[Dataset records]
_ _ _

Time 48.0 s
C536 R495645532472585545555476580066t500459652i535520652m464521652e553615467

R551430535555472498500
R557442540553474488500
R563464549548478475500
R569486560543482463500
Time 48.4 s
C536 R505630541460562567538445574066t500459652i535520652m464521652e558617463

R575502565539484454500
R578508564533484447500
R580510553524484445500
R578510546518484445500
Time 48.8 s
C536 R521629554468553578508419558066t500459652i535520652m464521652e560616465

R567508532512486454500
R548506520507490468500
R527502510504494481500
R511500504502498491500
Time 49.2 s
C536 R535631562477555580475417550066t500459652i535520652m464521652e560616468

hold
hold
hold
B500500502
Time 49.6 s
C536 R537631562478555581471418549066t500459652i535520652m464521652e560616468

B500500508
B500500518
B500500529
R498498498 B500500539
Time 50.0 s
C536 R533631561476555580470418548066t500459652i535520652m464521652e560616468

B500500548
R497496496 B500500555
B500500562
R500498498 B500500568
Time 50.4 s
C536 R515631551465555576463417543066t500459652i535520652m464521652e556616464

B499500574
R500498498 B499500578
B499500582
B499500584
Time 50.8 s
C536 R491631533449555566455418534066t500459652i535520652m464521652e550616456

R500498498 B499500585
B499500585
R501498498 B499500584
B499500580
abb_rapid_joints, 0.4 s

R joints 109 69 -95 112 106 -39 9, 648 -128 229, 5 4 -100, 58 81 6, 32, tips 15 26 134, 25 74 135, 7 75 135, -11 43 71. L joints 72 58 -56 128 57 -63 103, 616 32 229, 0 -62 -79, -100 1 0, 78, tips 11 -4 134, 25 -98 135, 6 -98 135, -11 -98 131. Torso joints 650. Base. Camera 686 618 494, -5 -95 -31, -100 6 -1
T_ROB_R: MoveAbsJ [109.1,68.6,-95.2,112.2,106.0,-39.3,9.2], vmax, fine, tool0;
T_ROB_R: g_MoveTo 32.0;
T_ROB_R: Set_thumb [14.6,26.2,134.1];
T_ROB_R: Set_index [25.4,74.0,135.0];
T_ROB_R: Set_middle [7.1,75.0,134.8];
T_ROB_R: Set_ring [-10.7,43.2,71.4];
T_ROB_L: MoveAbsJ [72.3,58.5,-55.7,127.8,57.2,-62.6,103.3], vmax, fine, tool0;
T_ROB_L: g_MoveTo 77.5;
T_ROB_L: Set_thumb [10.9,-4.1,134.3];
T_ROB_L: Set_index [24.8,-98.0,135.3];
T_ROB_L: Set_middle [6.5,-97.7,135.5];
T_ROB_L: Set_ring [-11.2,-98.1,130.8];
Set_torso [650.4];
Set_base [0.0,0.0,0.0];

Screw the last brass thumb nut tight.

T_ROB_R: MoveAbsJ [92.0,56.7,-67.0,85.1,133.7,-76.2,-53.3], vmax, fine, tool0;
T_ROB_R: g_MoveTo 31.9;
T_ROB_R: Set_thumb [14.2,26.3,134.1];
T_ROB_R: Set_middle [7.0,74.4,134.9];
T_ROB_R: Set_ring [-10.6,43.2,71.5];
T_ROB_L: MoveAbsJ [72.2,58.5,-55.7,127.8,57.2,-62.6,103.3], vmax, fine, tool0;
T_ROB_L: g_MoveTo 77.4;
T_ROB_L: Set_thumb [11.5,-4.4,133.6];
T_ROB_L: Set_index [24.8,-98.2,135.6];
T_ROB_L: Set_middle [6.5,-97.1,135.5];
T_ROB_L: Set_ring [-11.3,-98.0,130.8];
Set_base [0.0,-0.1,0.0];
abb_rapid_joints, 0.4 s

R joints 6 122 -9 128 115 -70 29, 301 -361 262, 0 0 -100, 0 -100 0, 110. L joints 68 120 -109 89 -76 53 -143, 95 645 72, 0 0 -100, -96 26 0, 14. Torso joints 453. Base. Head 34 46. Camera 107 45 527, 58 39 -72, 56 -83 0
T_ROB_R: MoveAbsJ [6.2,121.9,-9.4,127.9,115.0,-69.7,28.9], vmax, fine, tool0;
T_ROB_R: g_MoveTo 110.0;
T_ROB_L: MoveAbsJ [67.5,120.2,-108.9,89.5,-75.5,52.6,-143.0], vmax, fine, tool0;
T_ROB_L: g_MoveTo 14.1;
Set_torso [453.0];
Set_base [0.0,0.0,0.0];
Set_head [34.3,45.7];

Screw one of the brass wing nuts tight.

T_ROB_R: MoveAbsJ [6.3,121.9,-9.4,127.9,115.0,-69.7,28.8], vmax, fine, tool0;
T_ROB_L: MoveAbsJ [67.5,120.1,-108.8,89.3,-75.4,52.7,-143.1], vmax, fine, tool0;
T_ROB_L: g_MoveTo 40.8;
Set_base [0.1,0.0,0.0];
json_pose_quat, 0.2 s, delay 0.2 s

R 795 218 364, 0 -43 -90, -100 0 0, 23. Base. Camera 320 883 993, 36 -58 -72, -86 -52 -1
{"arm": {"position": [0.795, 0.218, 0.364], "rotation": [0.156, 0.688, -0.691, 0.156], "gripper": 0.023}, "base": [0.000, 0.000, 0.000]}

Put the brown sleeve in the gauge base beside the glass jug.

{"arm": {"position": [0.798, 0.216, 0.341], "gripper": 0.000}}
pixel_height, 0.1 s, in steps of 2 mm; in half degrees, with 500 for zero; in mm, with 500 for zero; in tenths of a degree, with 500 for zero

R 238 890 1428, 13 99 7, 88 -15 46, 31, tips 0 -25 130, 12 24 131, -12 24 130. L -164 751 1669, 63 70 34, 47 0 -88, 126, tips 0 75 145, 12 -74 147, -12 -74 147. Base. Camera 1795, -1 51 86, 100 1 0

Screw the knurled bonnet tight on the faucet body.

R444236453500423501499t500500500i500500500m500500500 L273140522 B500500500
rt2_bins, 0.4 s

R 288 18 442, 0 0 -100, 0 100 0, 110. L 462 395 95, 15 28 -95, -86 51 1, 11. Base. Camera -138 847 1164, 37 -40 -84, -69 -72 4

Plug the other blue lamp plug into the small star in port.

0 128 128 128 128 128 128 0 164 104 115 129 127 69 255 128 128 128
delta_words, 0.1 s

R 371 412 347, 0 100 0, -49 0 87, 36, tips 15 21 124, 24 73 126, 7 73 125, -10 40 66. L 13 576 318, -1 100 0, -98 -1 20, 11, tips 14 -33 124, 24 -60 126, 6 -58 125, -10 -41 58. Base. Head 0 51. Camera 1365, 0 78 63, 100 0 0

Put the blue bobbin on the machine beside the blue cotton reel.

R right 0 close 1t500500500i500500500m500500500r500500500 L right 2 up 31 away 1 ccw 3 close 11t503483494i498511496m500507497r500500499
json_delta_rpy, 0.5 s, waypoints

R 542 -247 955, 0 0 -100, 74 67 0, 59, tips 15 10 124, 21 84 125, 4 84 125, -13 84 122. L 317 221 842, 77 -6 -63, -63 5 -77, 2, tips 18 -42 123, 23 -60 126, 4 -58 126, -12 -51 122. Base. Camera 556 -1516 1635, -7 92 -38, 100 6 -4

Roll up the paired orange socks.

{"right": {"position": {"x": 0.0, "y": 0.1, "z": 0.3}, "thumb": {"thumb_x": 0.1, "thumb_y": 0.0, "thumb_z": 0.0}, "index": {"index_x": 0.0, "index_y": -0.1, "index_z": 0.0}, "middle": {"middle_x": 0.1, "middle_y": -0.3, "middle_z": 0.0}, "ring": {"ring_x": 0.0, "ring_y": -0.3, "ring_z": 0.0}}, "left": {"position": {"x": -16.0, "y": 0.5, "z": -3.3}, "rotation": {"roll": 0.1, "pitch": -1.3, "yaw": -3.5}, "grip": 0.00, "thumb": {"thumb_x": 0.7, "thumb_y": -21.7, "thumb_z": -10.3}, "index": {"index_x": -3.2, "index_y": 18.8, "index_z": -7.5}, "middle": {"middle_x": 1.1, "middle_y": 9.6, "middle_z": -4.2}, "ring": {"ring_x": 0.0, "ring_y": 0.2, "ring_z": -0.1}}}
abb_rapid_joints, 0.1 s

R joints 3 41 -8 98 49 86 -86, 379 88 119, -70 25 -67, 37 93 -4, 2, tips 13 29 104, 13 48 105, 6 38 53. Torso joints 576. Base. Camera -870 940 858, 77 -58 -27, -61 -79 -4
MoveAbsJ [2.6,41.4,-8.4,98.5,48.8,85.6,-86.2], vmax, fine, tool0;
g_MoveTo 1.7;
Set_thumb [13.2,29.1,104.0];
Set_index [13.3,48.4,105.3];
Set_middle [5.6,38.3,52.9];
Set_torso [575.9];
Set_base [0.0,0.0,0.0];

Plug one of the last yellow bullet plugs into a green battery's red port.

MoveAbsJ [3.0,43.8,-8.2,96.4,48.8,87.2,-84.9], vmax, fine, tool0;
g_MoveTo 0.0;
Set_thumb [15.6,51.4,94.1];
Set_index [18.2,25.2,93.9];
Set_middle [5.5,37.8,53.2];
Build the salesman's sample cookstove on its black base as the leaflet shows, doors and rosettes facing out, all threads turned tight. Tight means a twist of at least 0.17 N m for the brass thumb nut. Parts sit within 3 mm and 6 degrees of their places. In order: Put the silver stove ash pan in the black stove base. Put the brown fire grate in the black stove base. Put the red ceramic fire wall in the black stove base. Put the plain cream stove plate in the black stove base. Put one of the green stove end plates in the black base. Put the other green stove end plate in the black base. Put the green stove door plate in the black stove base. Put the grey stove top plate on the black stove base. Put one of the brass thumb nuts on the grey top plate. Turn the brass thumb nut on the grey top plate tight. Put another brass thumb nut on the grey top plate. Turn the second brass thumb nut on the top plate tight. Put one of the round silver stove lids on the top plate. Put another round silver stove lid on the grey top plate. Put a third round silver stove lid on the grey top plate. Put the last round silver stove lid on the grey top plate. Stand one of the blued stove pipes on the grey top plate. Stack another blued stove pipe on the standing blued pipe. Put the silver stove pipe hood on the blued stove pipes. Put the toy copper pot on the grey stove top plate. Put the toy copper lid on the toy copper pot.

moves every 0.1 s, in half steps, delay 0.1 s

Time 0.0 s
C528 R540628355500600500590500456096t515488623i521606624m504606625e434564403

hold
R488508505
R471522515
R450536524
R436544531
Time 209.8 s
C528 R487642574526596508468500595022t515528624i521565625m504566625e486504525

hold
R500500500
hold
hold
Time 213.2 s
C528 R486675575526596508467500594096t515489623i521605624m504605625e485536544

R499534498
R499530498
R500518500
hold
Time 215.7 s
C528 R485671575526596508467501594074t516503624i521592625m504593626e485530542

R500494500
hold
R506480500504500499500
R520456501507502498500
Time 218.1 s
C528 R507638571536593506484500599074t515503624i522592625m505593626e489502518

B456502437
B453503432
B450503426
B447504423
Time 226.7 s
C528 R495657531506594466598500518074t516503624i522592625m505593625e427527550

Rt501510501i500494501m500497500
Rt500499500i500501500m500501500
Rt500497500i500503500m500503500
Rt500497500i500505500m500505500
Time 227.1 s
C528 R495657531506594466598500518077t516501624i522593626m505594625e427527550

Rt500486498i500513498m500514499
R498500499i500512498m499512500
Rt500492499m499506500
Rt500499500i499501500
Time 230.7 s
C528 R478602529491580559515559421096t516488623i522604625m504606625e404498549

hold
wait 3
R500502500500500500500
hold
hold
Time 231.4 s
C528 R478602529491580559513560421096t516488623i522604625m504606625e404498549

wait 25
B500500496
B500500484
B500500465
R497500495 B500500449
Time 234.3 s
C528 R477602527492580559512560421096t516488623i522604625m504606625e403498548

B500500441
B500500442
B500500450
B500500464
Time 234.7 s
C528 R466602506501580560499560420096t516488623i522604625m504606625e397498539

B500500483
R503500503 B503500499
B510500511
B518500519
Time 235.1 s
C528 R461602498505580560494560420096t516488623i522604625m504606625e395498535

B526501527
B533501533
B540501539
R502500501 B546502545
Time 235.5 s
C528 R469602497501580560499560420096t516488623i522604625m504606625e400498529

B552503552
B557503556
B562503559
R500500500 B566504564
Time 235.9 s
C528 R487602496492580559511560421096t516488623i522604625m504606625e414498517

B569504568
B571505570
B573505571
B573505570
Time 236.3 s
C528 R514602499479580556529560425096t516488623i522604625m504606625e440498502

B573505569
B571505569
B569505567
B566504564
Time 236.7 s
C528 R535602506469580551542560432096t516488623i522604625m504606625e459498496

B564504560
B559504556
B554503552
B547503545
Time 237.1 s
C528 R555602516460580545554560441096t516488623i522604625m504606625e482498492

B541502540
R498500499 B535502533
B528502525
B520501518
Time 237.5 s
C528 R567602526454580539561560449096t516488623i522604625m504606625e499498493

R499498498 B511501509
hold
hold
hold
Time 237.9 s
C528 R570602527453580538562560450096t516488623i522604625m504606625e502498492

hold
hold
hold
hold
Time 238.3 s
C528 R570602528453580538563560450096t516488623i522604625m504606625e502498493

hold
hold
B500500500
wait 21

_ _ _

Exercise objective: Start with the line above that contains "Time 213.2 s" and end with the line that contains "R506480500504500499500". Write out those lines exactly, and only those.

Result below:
Time 213.2 s
C528 R486675575526596508467500594096t515489623i521605624m504605625e485536544

R499534498
R499530498
R500518500
hold
Time 215.7 s
C528 R485671575526596508467501594074t516503624i521592625m504593626e485530542

R500494500
hold
R506480500504500499500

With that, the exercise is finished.